Set during World War II, the family that the warty, uni-browed, snaggletoothed Mary Poppins-like Nanny visits this time is headed by a stressed-out mother who lives in the English countryside. While her soldier husband (Ewan McGregor) is off fighting, Mrs. Isabel Green (Maggie Gyllenhaal) and her three children – Norman (Asa Butterfield), Megsie (Lil Woods) and Vincent (Oscar Steer) – are struggling to survive. Their lives are further complicated by the arrival of two spoiled, precocious cousins – Cyril and Celia (Eros Vlahos, Rosie Taylor-Ritson) – who have been dispatched from London in a purple Rolls Royce to escape the bombing – and a scheming subplot attempt by their devious, despicable Uncle Phil (Rhys Ifans) to sell off their farm to pay off his gambling debts.

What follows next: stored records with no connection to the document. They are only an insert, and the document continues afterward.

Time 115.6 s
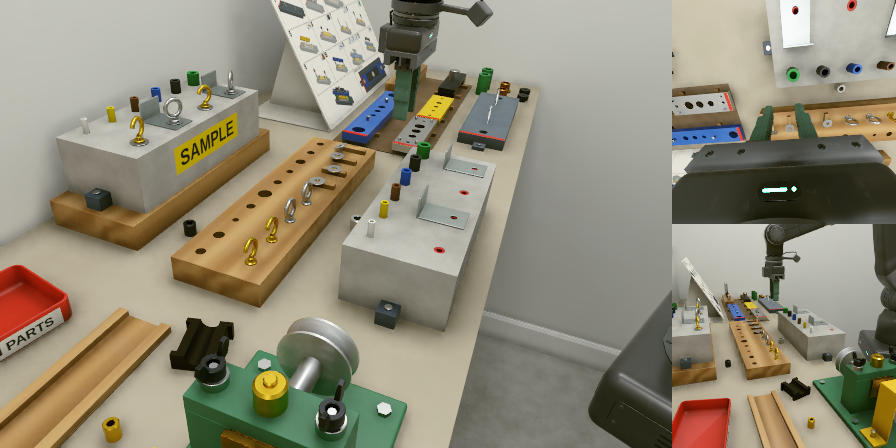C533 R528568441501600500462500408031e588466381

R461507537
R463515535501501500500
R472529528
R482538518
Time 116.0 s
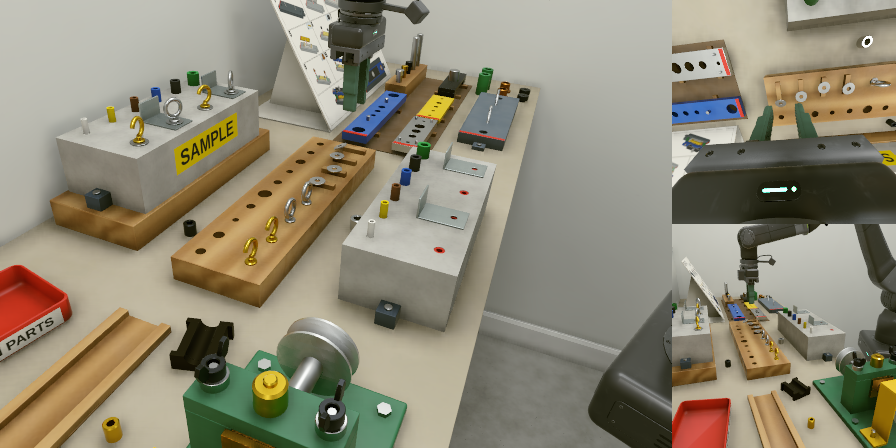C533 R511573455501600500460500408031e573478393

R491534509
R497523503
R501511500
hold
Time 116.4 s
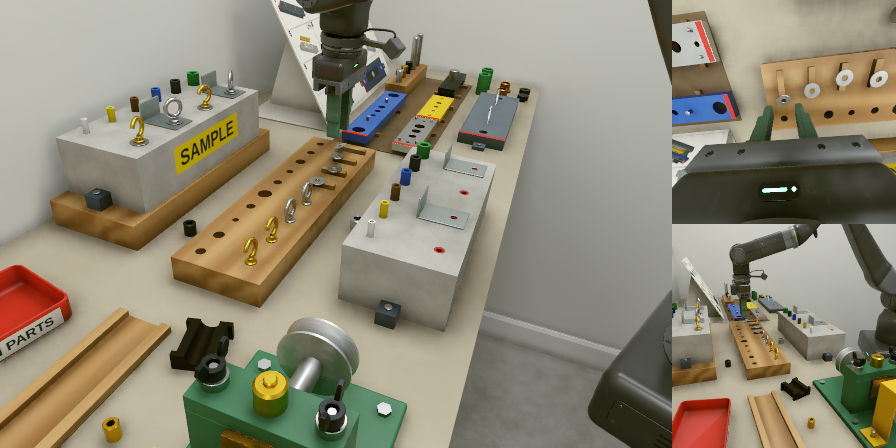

Nanny McPhee’s mission is to teach the tiny shrieking terrors five vital lessons that will leave the family “wanting” but not “needing” her services. And, curiously, as each virtuous message is learned, Nanny McPhee’s foreboding appearance becomes less ugly and scary. When it was released abroad earlier this year as “Nanny McPhee and the Big Bang,” the reference was to the bombs dropped by “enemy” planes on England during the Blitz.

Best known for her work on the Iraq-themed TV series “Generation Kill,” director Susannah White elicits fine performances from her entire cast, including sturdy supporting turns from Ralph Fiennes, Bill Bailey and Maggie Smith. The best scenes involve animals: flying piglets proficient at synchronized swimming, climbing trees and Scrabble, along with a pen-stealing baby elephant, flatulent black bird, barnyard mud and poo.

On the Granger Movie Gauge of 1 to 10, “Nanny McPhee Returns” is an irreverent yet sweetly sentimental 7, a delightful late summer diversion.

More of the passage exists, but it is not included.